The Associate Director, Regulatory Affairs is responsible for the portfolio of Piramal Critical Care products in North and South America assigned to their direct reports. He/She will be responsible for reviewing all submissions compiled by their direct reports prior to dissemination to Health Authorities, country distributors or external partners. The Associate Director will act as the regulatory representative on multi-disciplinary product and project teams, providing advice on regulatory activities and communicate regulatory requirements, execution pathways and strategies to the Project Team including authoring of Regulatory Strategy Documents (RSDs).

Key Roles/Responsibilities:

The Regulatory Affairs Associate Director is responsible for providing leadership and guidance to a team comprising of Regulatory Affairs Associates and Managers, some of which are located internationally.
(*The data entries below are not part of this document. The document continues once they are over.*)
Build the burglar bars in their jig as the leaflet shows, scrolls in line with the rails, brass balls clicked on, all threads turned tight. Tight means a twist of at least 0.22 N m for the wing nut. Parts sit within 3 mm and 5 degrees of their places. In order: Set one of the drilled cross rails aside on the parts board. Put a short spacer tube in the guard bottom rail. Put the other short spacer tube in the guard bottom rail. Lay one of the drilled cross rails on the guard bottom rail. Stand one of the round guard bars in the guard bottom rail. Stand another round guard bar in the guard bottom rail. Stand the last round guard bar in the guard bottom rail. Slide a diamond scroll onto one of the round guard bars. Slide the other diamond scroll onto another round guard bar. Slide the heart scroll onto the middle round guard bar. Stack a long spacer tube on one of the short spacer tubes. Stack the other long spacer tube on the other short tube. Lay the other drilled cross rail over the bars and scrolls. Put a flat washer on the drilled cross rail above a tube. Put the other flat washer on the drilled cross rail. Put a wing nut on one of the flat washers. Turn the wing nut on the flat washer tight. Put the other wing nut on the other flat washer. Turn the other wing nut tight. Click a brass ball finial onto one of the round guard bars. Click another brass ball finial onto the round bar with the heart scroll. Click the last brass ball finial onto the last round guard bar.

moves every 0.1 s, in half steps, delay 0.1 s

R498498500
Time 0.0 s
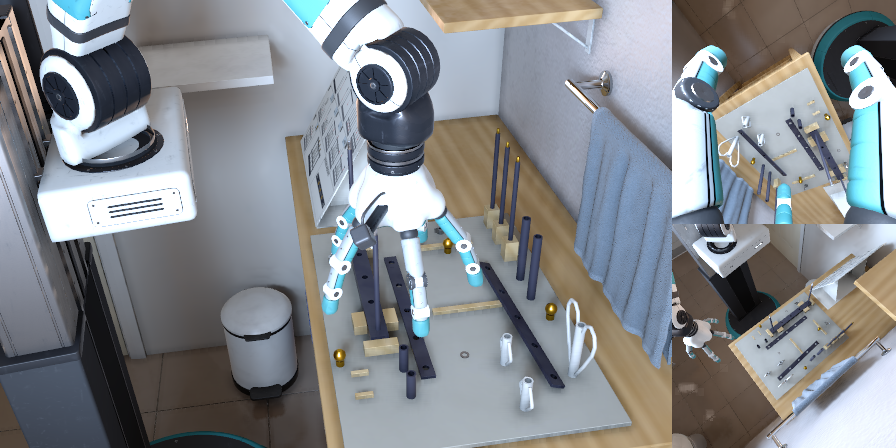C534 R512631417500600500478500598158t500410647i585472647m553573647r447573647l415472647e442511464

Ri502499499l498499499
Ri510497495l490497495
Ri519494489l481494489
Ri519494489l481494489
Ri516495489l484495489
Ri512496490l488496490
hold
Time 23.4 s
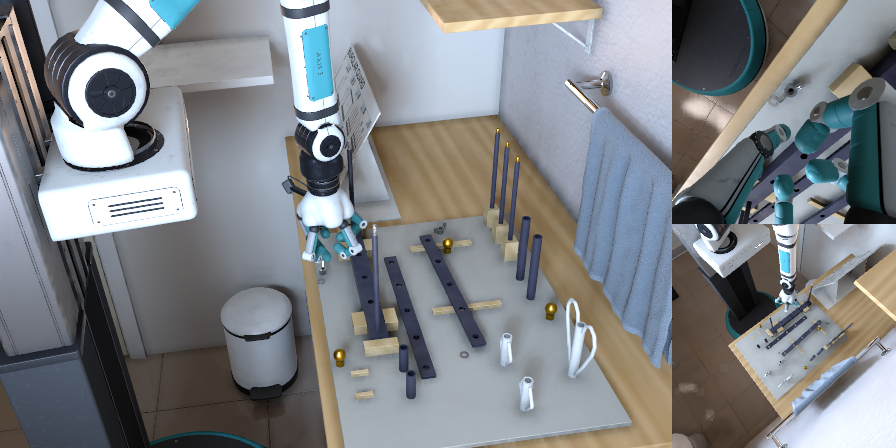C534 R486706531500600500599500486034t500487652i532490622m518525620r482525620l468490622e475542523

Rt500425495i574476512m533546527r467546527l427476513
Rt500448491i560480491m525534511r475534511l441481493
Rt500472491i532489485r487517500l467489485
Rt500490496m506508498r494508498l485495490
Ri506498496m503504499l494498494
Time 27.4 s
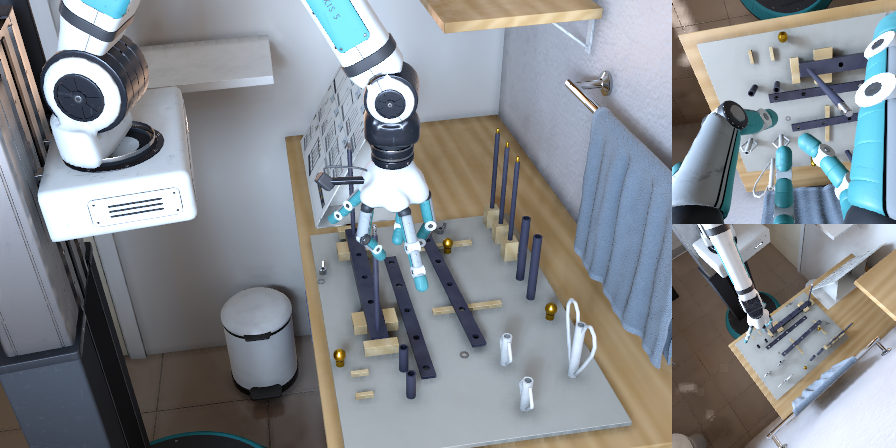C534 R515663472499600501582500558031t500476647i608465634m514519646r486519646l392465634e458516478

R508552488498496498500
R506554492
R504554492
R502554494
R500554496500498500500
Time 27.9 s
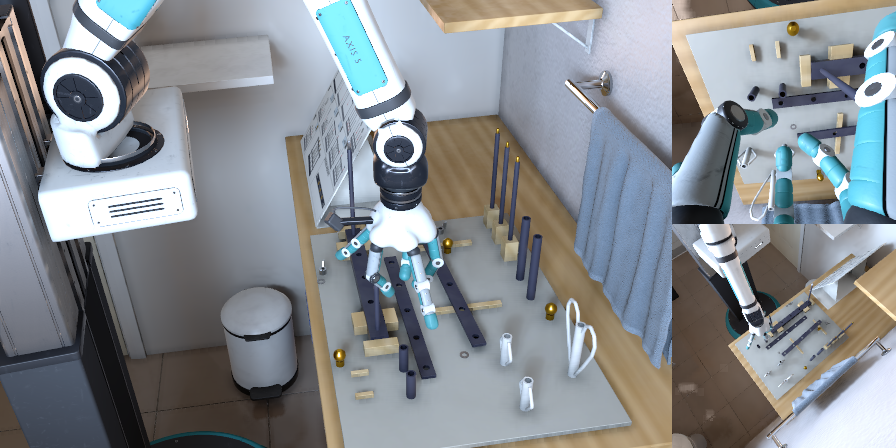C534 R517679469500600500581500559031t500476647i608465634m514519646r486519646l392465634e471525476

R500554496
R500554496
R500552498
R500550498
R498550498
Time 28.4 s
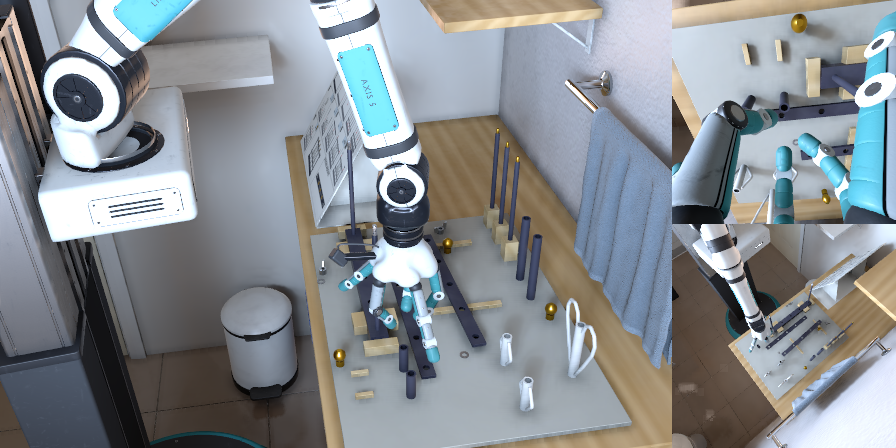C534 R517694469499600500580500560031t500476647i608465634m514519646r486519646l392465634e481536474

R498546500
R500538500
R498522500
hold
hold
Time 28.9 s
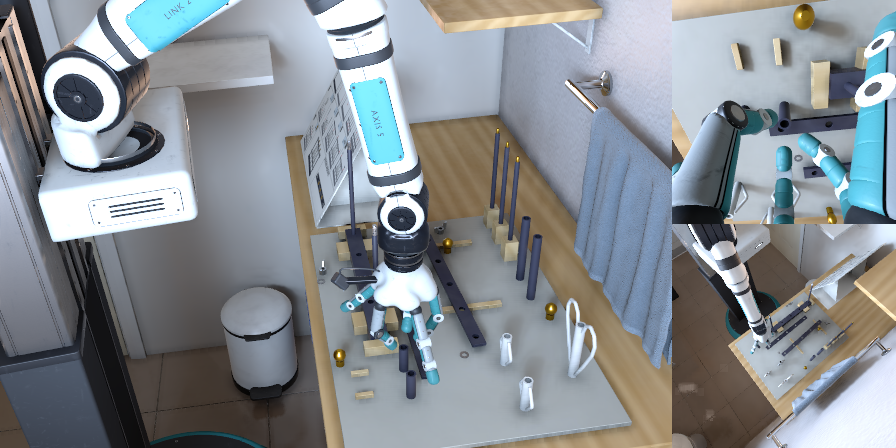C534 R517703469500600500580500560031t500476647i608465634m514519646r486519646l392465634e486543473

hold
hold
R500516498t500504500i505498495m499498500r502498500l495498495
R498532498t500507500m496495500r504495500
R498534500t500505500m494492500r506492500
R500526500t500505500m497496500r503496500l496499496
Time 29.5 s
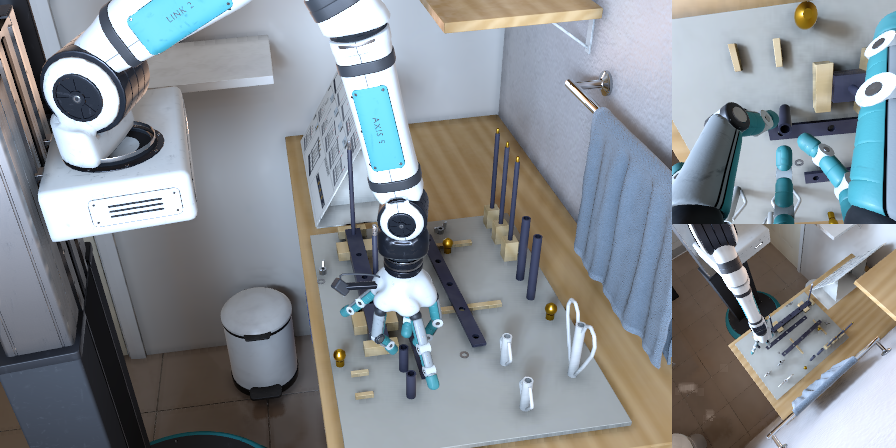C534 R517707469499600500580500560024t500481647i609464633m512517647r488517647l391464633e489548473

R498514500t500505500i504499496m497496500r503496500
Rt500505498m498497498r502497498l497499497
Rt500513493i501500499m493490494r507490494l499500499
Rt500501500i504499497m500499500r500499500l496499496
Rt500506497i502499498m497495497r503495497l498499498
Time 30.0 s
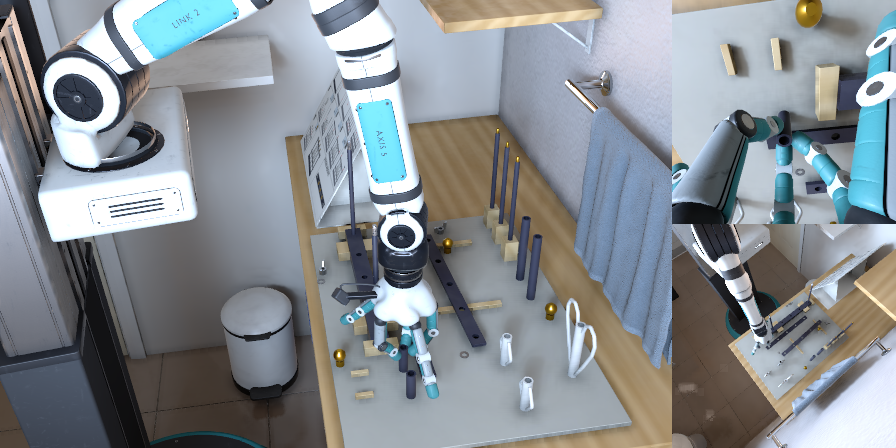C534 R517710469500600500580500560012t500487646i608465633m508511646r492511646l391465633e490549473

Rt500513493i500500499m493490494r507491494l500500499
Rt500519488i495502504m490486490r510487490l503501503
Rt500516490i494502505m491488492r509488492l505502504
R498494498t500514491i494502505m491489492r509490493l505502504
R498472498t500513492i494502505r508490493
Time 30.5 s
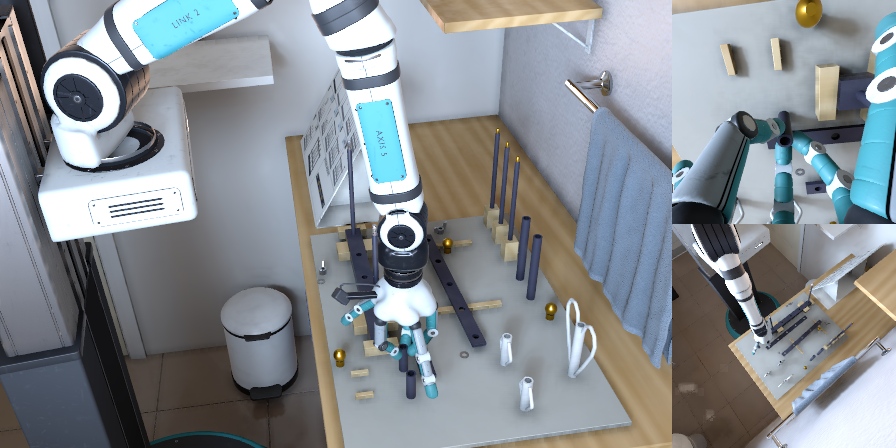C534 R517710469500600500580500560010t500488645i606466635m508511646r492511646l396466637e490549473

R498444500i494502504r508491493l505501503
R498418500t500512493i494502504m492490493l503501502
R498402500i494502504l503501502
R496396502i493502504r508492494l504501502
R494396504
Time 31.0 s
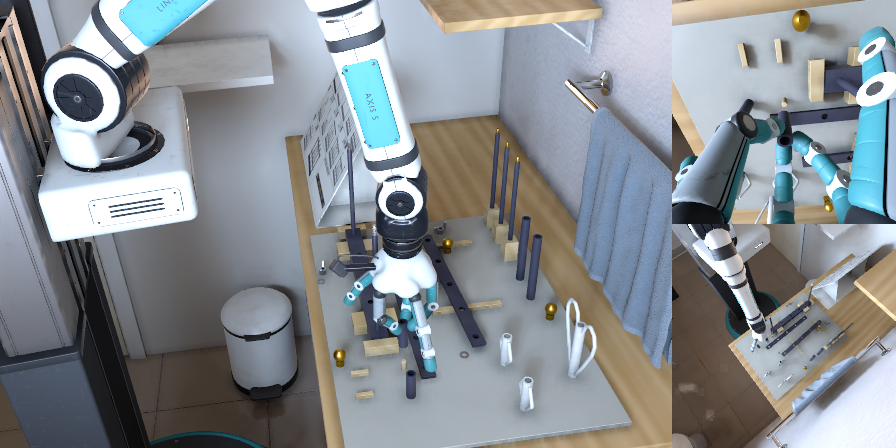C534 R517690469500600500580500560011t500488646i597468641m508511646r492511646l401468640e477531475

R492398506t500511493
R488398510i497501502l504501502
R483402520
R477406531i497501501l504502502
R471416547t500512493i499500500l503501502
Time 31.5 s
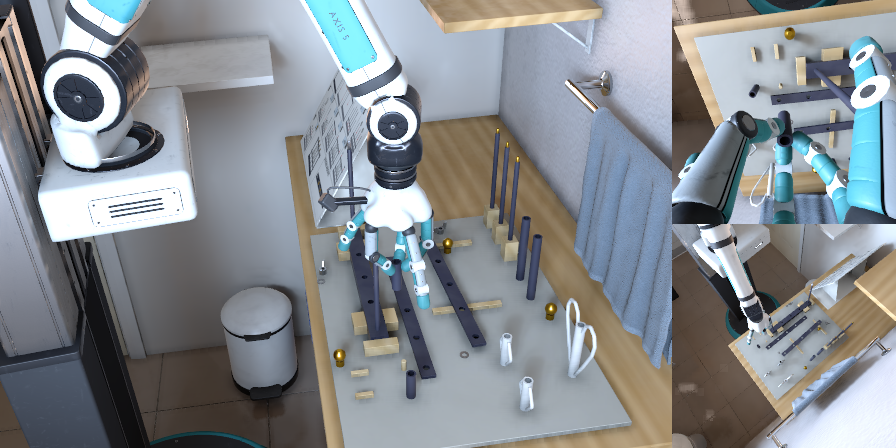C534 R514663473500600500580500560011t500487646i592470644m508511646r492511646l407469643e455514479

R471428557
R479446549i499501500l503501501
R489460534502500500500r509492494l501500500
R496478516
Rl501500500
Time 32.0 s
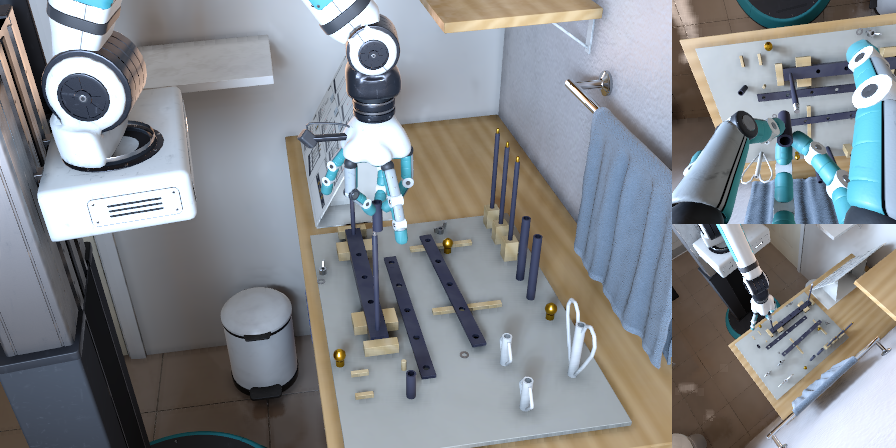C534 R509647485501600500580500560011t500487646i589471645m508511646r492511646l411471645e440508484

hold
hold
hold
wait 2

Essential job functions include but not limited to:

• Interpret regulations, guidelines, and compliance requirements and communicate them to other team members and departments within the organization while demonstrating a high ability to make appropriate decisions.
• Act as regulatory representative on multi-disciplinary product and project teams, providing advice on regulatory activities and communicate regulatory requirements, execution pathways and strategies to the Project Team including authoring of Regulatory Strategy Documents (RSDs).
• Work closely with internal manufacturing sites and external manufacturing organizations to assess post-approval product chemistry, manufacturing and control (CMC) changes and determine appropriate global filing strategy.
• Manage the assembly, compilation and review of documentation for product compliance, registration and life cycle maintenance.
• Maintain up-to-date knowledge of data requirements, applicable SOPs, policies, regulations, guidelines, and industry standards. Knowledge areas include ICH, WHO, GMP, USP, stability, validation, and US, EU and International regulations.
• Communicate with global regulatory agencies and distributors/customers as directed.
• Responsible for reviewing all submissions compiled by direct reports prior to dissemination to Health Authorities, country distributors or external partners.
• Demonstrate excellent oral and written communication skills, including editing of documents prepared by others for regulatory submissions.
• Participate in review and evaluation of regulatory compliance of document changes (product, process, test method, validation, etc.)
• Evaluate business opportunities and perform regulatory due diligence for in-licensing and product acquisition for assigned region.

Essential Qualifications:

• BS, B Pharm, Pharm D. or MS in scientific discipline or equivalent education; Master’s degree preferred. 10-12 years’ in a pharmaceutical environment with at least 8 years’ regulatory affairs CMC experience. Must also have a minimum of 7 years’ experience managing direct reports.
• Additionally, must have previous experience developing complex regulatory strategies for multiple products or multiple regions.
• Knowledge of global regulatory filings preferred. Medical Device experience also preferred.

Essential Experience:

• Must possess ability to develop complex regulatory strategies for products registered in multiple regions. Possess ability to effectively multi-task, establish priorities and mentor more junior regulatory staff while working in a fast paced environment.
• Must demonstrate leadership skills and ability to interact with senior management.
• Possess excellent written and verbal communication skills since some direct reports are located internationally.
• Expert knowledge of the pharmaceutical business and proficiency at interpreting regulatory guidelines to convey regulatory options while supporting strategic business objectives.
• Must have thorough understanding of technical and scientific information to advance project goals (CMC SME).